Short-duration blinatumomab for residual disease eradication as a bridge to transplant in B-ALL: Pediatric and adult outcomes in a resource-limited context Free

Background Blinatumomab is considered a standard of care for patients with B-cell acute lymphoblastic leukemia (B-ALL) and measurable residual disease (MRD); however, the ideal treatment dose for MRD is unknown. Preliminary data suggest that short courses of blinatumomab may be effective in lower disease burden states. At our institution, parallel trials have been implemented using short courses of blinatumomab in pediatric and adult patients with B-ALL in complete response (CR) and with detectable MRD who are candidates for hematopoietic cell transplantation (HCT).

Objective: To describe the efficacy and safety of a single short course of blinatumomab as a bridge to HCT.

Patients and Methods Adult and pediatric patients with CD19+ B-ALL, ≤5% blasts and an available donor for HCT were included. In adults, blinatumomab was administered at a fixed dose of 175 ug for 7 days in an in-patient setting (NCT06886074); for children, the dose was 5 ug/m²/day for 4-7 days, with a ramp-up to 15 ug/m²/day for up to 21 days as outpatients. Disease assessment was performed after 1 cycle and HCT was intended to be performed after at least 2 weeks after finishing blinatumomab in responders using matched or haploidentical sibling donors and peripheral blood stem cells. Conditioning for children was melphalan-based plus 2 Gy total body irradiation (TBI) in haploidentical grafts; for adults 12 Gy total marrow and lymphoid irradiation (TMLI) (NCT06209190). Graft-versus-host disease (GVHD) prophylaxis was post-transplant cyclophosphamide, tacrolimus and mycophenolate. The co-primary outcomes were MRD negativity by next-generation flow cytometry, defined as ≤.001% after blinatumomab and the achievement of transplantation. Secondary outcomes included the frequency of adverse events, overall survival (OS) and relapse-free survival (RFS).
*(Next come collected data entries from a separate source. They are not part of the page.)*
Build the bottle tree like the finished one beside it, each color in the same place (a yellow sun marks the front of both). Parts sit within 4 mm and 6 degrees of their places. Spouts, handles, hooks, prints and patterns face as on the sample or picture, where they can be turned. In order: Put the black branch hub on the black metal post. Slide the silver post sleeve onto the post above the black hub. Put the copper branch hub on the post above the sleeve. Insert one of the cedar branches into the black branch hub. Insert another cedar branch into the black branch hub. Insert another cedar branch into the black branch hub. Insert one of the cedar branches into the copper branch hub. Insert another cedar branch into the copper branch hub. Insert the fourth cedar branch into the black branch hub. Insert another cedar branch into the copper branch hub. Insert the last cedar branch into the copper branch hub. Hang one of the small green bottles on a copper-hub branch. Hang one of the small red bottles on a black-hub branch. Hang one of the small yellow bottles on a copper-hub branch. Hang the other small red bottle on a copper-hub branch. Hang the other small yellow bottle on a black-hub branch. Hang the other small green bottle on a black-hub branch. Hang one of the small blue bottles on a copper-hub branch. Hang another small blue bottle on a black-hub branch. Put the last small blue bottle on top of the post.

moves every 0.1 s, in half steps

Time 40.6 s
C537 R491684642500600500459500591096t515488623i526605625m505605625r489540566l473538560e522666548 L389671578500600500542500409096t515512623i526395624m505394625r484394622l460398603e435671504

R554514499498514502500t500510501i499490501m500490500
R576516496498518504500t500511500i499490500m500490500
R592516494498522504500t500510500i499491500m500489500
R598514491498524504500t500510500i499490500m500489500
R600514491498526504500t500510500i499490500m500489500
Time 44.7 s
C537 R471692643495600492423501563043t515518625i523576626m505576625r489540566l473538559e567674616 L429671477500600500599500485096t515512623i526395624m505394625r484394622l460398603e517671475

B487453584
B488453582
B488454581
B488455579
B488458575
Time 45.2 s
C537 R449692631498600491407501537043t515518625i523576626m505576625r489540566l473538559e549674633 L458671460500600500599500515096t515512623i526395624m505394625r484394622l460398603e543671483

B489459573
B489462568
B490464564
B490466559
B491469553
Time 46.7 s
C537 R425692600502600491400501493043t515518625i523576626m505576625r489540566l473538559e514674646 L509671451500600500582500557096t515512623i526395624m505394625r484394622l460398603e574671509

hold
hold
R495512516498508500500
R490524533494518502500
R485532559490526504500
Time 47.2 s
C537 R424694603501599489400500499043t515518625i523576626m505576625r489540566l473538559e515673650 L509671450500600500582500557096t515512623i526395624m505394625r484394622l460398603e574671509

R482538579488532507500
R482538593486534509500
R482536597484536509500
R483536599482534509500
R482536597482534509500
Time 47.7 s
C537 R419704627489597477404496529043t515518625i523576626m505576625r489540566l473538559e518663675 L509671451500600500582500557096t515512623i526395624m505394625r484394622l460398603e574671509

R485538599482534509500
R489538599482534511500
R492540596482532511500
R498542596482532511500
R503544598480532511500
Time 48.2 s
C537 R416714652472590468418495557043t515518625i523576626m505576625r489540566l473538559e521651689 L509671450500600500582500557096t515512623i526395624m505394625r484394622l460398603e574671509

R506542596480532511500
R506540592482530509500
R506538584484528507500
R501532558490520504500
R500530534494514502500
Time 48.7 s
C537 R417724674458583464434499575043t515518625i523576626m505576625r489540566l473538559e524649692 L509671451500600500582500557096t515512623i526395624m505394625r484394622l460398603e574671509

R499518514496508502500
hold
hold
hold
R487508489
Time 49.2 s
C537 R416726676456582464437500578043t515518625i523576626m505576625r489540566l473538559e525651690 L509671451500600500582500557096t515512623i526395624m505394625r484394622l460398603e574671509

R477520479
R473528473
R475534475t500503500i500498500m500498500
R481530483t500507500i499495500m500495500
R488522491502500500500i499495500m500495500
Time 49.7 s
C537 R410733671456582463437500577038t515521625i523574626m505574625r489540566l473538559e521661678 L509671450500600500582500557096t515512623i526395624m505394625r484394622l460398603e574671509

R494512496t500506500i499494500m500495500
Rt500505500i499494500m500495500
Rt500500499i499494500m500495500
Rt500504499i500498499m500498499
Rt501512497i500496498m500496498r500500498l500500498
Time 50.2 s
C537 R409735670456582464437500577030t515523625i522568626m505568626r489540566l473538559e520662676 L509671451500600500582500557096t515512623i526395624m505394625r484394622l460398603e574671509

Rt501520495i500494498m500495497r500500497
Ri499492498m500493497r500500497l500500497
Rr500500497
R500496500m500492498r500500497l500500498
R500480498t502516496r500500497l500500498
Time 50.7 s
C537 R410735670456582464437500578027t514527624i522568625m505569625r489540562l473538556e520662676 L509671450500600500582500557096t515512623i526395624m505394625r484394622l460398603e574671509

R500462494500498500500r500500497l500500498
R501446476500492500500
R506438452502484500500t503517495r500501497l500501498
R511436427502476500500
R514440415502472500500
Results Twenty patients were included, 19 Ph-negative ALL, with a median age of 10 years (0.8–59 years), n=8 were ≥18 years, and 65% were men. The average number of prior treatment lines was 3 (2–5), 35% were primary refractory, and 65% had relapsed at least once. Ninety percent (n=18) achieved negative and undetectable MRDx10^-5after a single reduced course of blinatumomab (100% in adults; 83.3% in children) and proceeded to successful HCT. N=2 did not achieve MRD negativity and could not achieve HCT. CRS occurred in 35% (all grade 1), ICANS in 15% (n=2 grade 1, n=1 grade 3). No pre-HCT mortality events occurred nor other grade≥3 adverse events. Sixteen patients received haploidentical grafts and 2 matched sibling grafts. All patients who received HCT remained MRD-negative after day 60. Following HCT n=10 (50%) had acute GVHD, n=1 grade 3, the rest were grades 1-2. (42%) 1 was severe (7%).

After a median follow-up of 33 months, one adult patient had an isolated relapse to the iris at 10 months which later progressed to the skin, and one pediatric patient had a bone marrow relapse 4 months after HCT. OS at 24 months was 63%, median NR (95% CI 22.97-43.15), EFS at 24 months was 55%, with a median of 42 months (95% CI 4.39-79.60%). N=2 died after HCT in remission due to pneumonia and a thromboembolic event.

Conclusions A short-course of blinatumomab is effective, demonstrating that it can be an adaptable alternative in low- and middle-income countries as a bridge to HCT for R/R patients in CR with detectable MRD.